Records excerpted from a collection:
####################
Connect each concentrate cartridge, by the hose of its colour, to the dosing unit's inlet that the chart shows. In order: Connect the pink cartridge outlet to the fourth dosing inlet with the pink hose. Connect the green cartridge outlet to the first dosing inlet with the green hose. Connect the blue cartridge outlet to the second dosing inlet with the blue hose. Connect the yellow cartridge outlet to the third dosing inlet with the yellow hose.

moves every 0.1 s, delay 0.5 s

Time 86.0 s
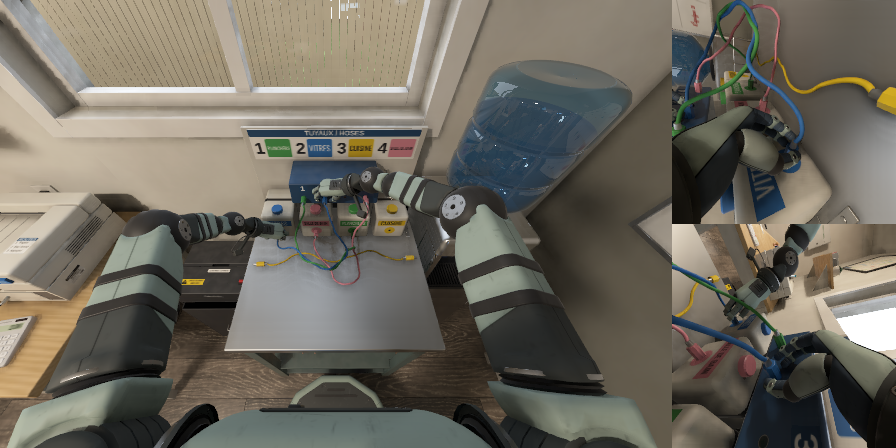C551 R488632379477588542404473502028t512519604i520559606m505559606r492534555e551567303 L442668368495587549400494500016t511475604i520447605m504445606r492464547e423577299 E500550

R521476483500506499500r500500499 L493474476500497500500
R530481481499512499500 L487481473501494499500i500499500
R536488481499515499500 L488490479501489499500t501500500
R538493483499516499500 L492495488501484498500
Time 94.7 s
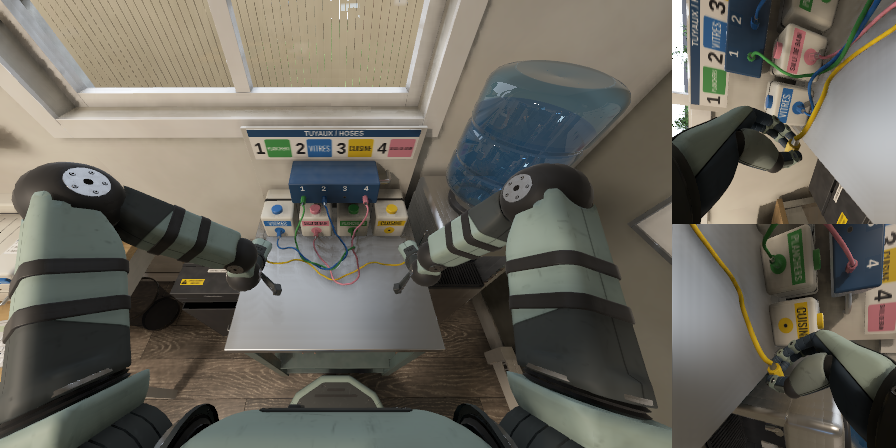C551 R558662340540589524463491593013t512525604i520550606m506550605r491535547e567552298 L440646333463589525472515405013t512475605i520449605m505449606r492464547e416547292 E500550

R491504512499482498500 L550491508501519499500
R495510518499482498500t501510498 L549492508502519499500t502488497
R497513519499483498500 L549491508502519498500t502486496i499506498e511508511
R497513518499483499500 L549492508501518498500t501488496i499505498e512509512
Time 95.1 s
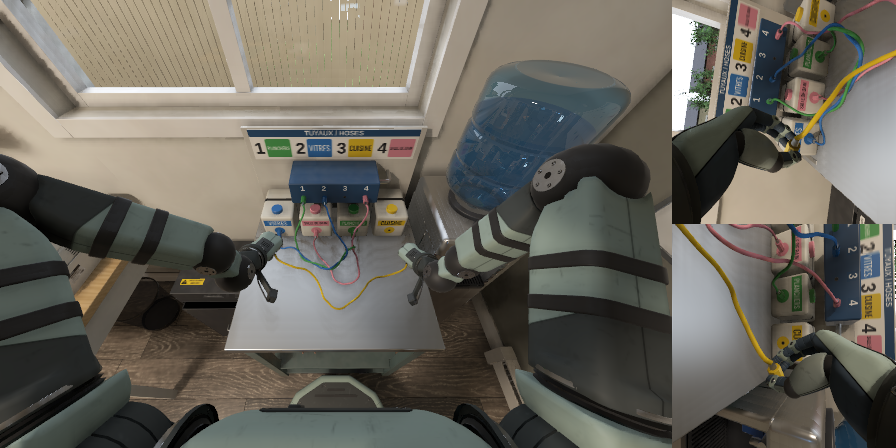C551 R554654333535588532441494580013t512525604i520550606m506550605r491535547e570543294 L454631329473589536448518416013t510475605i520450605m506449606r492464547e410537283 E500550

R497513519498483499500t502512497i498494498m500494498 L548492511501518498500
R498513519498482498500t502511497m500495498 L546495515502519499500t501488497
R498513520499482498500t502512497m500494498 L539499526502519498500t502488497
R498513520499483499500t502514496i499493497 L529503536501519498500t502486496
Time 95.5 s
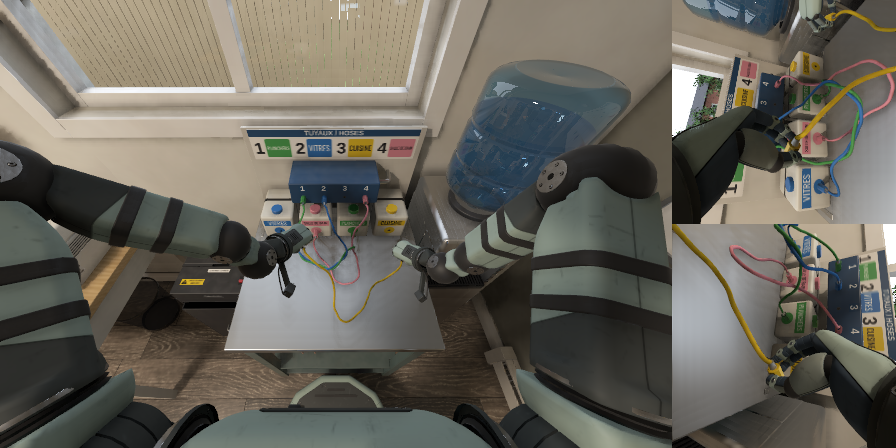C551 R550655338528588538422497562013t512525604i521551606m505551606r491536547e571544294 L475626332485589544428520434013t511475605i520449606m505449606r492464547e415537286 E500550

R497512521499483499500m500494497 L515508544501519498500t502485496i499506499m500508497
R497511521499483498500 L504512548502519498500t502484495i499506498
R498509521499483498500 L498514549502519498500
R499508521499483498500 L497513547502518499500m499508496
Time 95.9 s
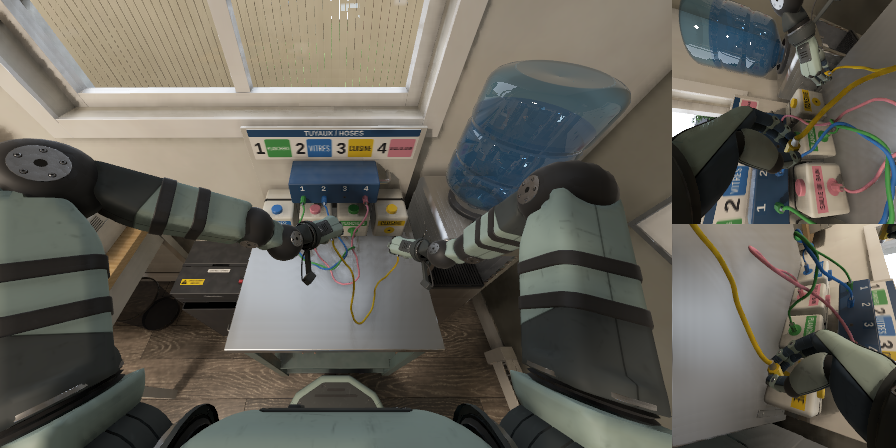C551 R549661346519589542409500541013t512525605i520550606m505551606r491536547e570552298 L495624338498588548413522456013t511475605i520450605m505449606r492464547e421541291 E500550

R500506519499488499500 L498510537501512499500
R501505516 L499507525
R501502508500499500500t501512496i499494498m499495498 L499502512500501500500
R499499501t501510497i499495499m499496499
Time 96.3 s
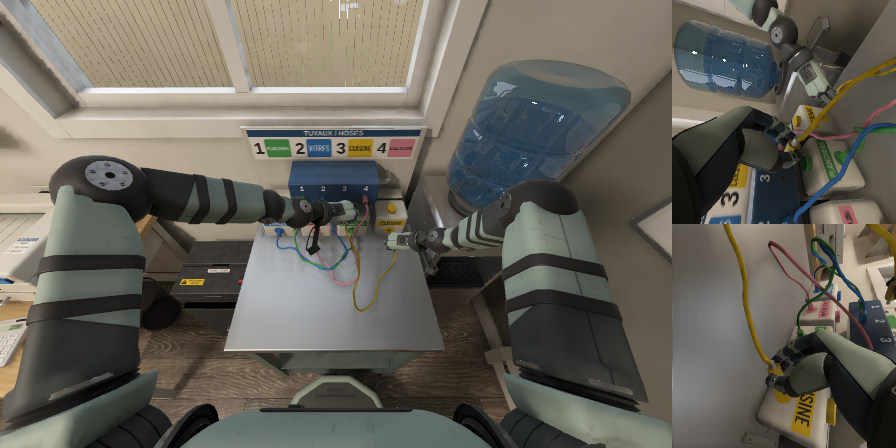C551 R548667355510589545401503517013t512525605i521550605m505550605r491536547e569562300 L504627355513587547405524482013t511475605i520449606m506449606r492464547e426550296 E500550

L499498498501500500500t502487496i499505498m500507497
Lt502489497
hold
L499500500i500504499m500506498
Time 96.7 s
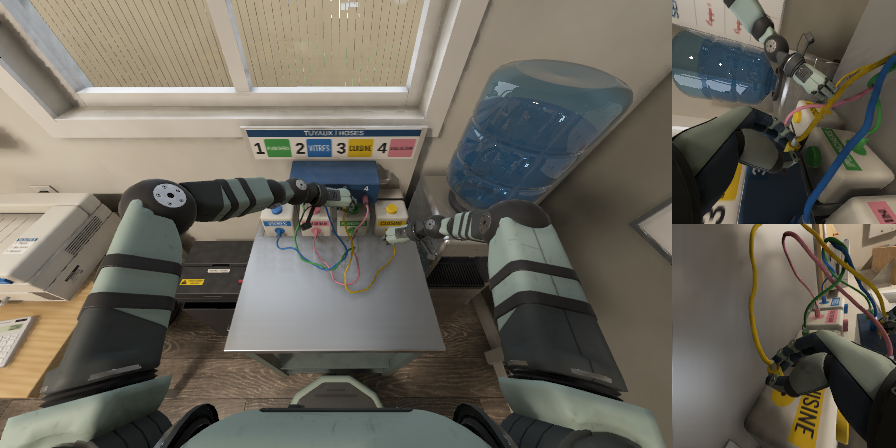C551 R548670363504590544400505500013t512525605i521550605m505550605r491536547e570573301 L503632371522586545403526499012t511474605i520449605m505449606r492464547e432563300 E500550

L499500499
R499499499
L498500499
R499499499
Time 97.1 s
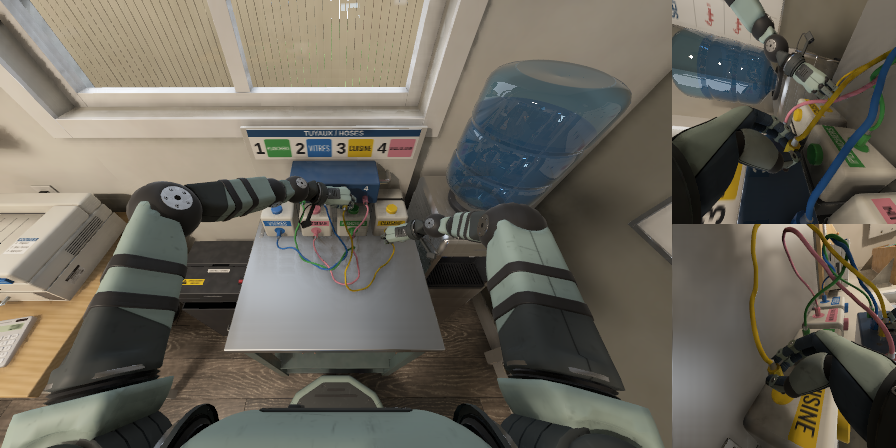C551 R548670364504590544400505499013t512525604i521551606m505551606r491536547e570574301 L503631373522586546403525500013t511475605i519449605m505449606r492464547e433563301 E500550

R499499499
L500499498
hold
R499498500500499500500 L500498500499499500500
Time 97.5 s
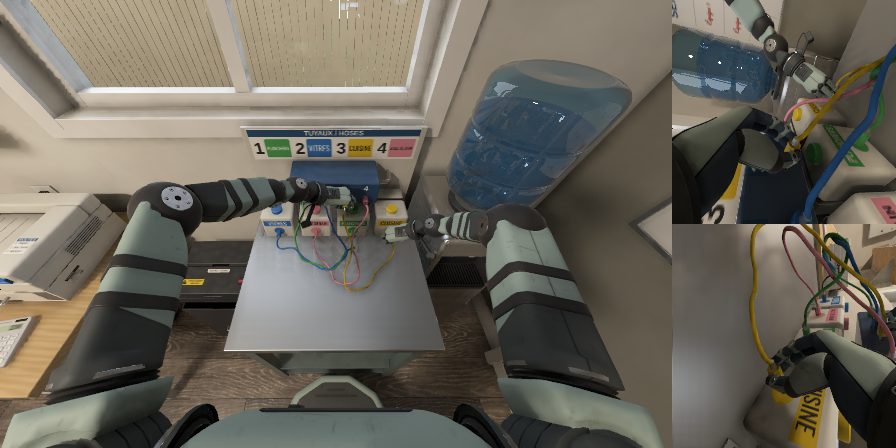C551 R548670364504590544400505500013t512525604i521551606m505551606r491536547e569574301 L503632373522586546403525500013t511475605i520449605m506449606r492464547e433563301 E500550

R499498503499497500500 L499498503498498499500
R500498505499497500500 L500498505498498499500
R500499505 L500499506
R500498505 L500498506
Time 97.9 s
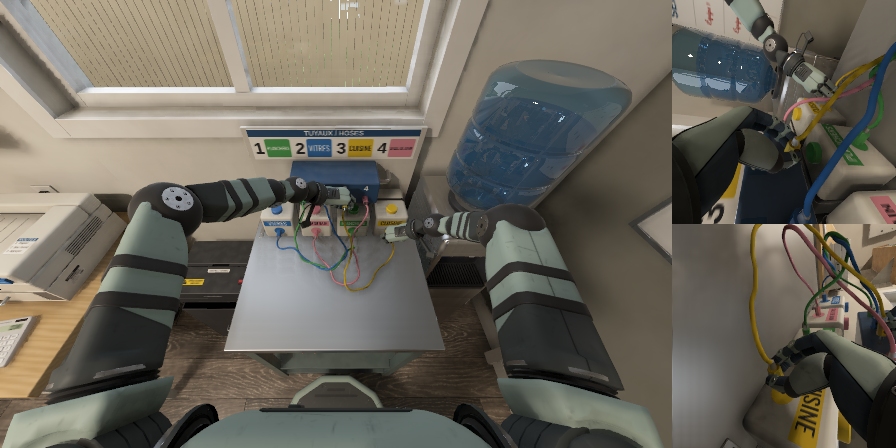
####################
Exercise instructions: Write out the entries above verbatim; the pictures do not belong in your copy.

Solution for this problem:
Connect each concentrate cartridge, by the hose of its colour, to the dosing unit's inlet that the chart shows. In order: Connect the pink cartridge outlet to the fourth dosing inlet with the pink hose. Connect the green cartridge outlet to the first dosing inlet with the green hose. Connect the blue cartridge outlet to the second dosing inlet with the blue hose. Connect the yellow cartridge outlet to the third dosing inlet with the yellow hose.

moves every 0.1 s, delay 0.5 s

Time 86.0 s
C551 R488632379477588542404473502028t512519604i520559606m505559606r492534555e551567303 L442668368495587549400494500016t511475604i520447605m504445606r492464547e423577299 E500550

R521476483500506499500r500500499 L493474476500497500500
R530481481499512499500 L487481473501494499500i500499500
R536488481499515499500 L488490479501489499500t501500500
R538493483499516499500 L492495488501484498500
Time 94.7 s
C551 R558662340540589524463491593013t512525604i520550606m506550605r491535547e567552298 L440646333463589525472515405013t512475605i520449605m505449606r492464547e416547292 E500550

R491504512499482498500 L550491508501519499500
R495510518499482498500t501510498 L549492508502519499500t502488497
R497513519499483498500 L549491508502519498500t502486496i499506498e511508511
R497513518499483499500 L549492508501518498500t501488496i499505498e512509512
Time 95.1 s
C551 R554654333535588532441494580013t512525604i520550606m506550605r491535547e570543294 L454631329473589536448518416013t510475605i520450605m506449606r492464547e410537283 E500550

R497513519498483499500t502512497i498494498m500494498 L548492511501518498500
R498513519498482498500t502511497m500495498 L546495515502519499500t501488497
R498513520499482498500t502512497m500494498 L539499526502519498500t502488497
R498513520499483499500t502514496i499493497 L529503536501519498500t502486496
Time 95.5 s
C551 R550655338528588538422497562013t512525604i521551606m505551606r491536547e571544294 L475626332485589544428520434013t511475605i520449606m505449606r492464547e415537286 E500550

R497512521499483499500m500494497 L515508544501519498500t502485496i499506499m500508497
R497511521499483498500 L504512548502519498500t502484495i499506498
R498509521499483498500 L498514549502519498500
R499508521499483498500 L497513547502518499500m499508496
Time 95.9 s
C551 R549661346519589542409500541013t512525605i520550606m505551606r491536547e570552298 L495624338498588548413522456013t511475605i520450605m505449606r492464547e421541291 E500550

R500506519499488499500 L498510537501512499500
R501505516 L499507525
R501502508500499500500t501512496i499494498m499495498 L499502512500501500500
R499499501t501510497i499495499m499496499
Time 96.3 s
C551 R548667355510589545401503517013t512525605i521550605m505550605r491536547e569562300 L504627355513587547405524482013t511475605i520449606m506449606r492464547e426550296 E500550

L499498498501500500500t502487496i499505498m500507497
Lt502489497
hold
L499500500i500504499m500506498
Time 96.7 s
C551 R548670363504590544400505500013t512525605i521550605m505550605r491536547e570573301 L503632371522586545403526499012t511474605i520449605m505449606r492464547e432563300 E500550

L499500499
R499499499
L498500499
R499499499
Time 97.1 s
C551 R548670364504590544400505499013t512525604i521551606m505551606r491536547e570574301 L503631373522586546403525500013t511475605i519449605m505449606r492464547e433563301 E500550

R499499499
L500499498
hold
R499498500500499500500 L500498500499499500500
Time 97.5 s
C551 R548670364504590544400505500013t512525604i521551606m505551606r491536547e569574301 L503632373522586546403525500013t511475605i520449605m506449606r492464547e433563301 E500550

R499498503499497500500 L499498503498498499500
R500498505499497500500 L500498505498498499500
R500499505 L500499506
R500498505 L500498506
Time 97.9 s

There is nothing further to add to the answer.